Ovate rétorqua d’une manière musclée : « Tes réponses sont effarantes, décevantes, blessantes. Elles font fuir les rêves et soufflent à l’imagination de revenir à la réalité. Tes réflexions sont empreintes d’une lumière froide qui suggère de prendre garde à tes mots avant que tu ne les transforment en maux. Lorsque les réponses se mettent à danser autour du pot, le pas de deux se fragilise, puis se brise. Au XVIIe siècle tu aurais été une précieuse ridicule réclamant ses sels à chaque émotion, et chacun sait que la scène des sels n’était que comédie ».

La conversation se faisait de plus en plus répétitive et stérile. Si la faconde amoureuse de Grabat attendrissait Ovate, elle ne correspondait en rien au comportement de cet homme sans finesse, dont les manières volontairement offensantes, portaient atteinte à la générosité et à la délicate tendresse qu’elle lui témoignait. Mais dès que Grabat sentait que l’Ovate prenait la poudre d’escampette, il se faisait alors tout petit. Il était la caricature du Boomer à l’esprit miellé, sournois et moqueur. Seule sa fragilité avait suscité en elle une sorte de compassion affective et bâtarde qui ne disait pas son nom. 

Elle se complaisait dans ce jeu amoureux dont elle aimait la beauté des phrases, des mots et de l’écriture qu’elle inspirait à Grabat. Elle était amoureuse de l’amour qu’il éprouvait pour elle, mais pouvait-elle aimer un individu qui se réduisait lui-même à une vitre de quelques millimètres et dont la vie se résumait à une course effrénée à la recherche du temps perdu ? A quoi tout cela pouvait-il mener ?

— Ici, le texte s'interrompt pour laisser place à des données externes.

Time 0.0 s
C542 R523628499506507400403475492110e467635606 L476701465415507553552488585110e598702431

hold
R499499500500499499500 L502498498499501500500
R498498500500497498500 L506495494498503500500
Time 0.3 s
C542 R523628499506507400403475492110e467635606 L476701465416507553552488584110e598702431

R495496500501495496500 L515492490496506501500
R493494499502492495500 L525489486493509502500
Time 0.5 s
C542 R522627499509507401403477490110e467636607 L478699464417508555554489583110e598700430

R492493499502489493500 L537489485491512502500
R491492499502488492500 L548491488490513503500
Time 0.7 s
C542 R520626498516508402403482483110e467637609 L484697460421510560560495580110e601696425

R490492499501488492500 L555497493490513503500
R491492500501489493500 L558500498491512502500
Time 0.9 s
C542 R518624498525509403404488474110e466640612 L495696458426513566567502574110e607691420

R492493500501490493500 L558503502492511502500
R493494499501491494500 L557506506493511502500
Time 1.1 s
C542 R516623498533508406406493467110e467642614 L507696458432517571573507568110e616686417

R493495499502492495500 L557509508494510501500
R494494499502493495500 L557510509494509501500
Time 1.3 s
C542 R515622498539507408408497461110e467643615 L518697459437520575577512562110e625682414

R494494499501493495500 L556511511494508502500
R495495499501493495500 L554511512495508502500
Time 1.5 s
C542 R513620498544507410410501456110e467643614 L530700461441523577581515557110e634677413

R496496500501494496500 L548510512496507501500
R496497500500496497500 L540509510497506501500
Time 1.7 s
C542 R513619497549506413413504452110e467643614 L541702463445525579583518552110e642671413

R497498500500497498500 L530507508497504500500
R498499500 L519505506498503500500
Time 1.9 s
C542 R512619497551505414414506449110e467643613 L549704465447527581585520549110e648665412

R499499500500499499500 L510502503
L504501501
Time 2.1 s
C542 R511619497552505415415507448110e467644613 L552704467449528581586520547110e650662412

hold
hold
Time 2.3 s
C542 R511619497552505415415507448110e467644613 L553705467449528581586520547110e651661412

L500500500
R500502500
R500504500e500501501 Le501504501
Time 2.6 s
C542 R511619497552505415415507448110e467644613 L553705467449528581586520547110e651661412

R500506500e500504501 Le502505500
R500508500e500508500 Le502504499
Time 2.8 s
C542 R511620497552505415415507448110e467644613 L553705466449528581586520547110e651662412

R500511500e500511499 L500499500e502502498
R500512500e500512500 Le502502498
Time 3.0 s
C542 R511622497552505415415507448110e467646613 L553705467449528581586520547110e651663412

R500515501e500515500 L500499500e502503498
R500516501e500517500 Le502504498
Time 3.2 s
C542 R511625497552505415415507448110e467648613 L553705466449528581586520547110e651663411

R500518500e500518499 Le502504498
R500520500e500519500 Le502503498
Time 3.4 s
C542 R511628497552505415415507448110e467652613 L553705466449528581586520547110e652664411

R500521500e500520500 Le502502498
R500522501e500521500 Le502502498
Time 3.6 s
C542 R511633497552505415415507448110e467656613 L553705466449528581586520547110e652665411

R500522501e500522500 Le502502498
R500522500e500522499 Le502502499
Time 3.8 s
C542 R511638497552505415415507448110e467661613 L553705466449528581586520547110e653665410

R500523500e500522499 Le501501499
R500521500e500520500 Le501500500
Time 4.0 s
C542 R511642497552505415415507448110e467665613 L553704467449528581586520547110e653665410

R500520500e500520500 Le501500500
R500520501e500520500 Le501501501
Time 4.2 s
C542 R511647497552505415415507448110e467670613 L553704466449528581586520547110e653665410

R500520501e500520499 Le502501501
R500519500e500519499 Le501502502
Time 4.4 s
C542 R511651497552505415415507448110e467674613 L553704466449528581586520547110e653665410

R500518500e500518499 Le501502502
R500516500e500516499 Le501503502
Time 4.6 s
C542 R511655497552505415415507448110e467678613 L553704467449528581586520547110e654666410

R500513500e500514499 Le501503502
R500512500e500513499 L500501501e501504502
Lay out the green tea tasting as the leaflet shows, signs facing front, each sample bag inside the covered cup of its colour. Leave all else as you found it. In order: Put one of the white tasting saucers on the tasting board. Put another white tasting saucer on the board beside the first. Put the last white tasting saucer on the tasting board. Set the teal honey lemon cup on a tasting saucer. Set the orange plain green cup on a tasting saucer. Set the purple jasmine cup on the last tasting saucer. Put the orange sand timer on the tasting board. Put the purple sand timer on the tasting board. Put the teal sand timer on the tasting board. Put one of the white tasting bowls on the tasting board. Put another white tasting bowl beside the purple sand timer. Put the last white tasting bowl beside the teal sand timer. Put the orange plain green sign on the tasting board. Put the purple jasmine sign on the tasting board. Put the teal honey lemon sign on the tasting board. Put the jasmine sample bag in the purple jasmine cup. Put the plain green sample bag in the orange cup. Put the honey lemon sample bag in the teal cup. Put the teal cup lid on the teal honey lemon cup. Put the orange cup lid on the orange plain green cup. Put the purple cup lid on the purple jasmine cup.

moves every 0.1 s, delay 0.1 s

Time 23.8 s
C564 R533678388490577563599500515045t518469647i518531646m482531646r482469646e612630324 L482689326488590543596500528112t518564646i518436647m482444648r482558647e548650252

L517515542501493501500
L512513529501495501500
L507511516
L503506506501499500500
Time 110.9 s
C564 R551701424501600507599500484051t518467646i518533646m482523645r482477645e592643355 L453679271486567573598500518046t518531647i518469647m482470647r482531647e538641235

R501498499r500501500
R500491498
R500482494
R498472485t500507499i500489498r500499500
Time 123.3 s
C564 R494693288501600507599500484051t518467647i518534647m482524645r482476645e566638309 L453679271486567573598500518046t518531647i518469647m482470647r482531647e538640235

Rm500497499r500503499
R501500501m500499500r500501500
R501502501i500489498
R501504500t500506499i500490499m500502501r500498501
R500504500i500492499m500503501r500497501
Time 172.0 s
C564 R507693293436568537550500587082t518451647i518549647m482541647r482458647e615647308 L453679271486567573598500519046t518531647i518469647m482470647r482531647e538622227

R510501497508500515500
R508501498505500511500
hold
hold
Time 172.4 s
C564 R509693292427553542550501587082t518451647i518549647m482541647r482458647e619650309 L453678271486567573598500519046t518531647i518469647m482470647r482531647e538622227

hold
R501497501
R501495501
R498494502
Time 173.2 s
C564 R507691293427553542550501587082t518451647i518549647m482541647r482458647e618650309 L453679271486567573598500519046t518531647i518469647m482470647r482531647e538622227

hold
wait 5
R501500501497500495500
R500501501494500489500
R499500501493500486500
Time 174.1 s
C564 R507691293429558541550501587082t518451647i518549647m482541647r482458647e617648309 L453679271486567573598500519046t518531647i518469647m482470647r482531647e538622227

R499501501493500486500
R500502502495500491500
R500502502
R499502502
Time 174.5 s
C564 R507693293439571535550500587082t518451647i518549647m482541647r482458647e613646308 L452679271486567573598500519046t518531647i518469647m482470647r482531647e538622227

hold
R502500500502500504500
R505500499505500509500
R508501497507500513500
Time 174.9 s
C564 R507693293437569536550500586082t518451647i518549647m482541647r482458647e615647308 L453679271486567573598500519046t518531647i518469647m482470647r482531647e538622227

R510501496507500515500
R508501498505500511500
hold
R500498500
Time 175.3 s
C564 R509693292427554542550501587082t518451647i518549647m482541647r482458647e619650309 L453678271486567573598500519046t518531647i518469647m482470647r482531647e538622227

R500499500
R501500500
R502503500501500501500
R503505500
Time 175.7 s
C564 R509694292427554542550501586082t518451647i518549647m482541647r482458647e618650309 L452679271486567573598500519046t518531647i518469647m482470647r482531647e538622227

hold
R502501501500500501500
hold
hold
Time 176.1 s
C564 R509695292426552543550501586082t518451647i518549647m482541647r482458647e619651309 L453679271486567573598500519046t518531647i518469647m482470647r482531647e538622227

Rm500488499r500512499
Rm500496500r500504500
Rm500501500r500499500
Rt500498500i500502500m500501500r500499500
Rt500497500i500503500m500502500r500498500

Ovate persistait néanmoins à l’encourager à bouger, il en mourrait d’envie disait-il, mais il mourrait aussi de trouille. La grande gueule craignait les représailles redoutables de sa Thénardier. «Elle me fait à manger». C’était la condition siné qua non de l’attachement d’un homme à son épouse. C’est ainsi que se calcule dans ces groupes la valeur d’une épouse et d’une mère. Pour la valeur ajoutée, « elles élevaient les gosses et tenaient leurs maisons ». Ainsi, elles avaient droit aux robes qui avaient valeur de respect.

Ce qui était la normalité pour l’immense majorité des épouses et des mères, devenaient des qualités chez ces braves filles qui n’ont rien d’autre à donner que ce qu’on les autorise à donner. La notion de respect avait une piètre signification dans ces milieux où les hommes humilient les femmes de toutes les façons, depuis le mariage jusqu’à la mort.

“Je te laisse, je te laisse, j’ai les yeux qui piquent”. Il avait toujours les yeux qui piquent lorsqu’il voulait abréger une conversation où elle lui mettait les yeux en face des trous. Ovate décidait qu’il fallait espacer les conversations et y mettre fin tout doucement. Mais il fallait compter avec la nonchalance d’Ovate guidée par la pesanteur du confinement, et la détermination de Grabat, qui ne voulait pas perdre son joli jouet du moment.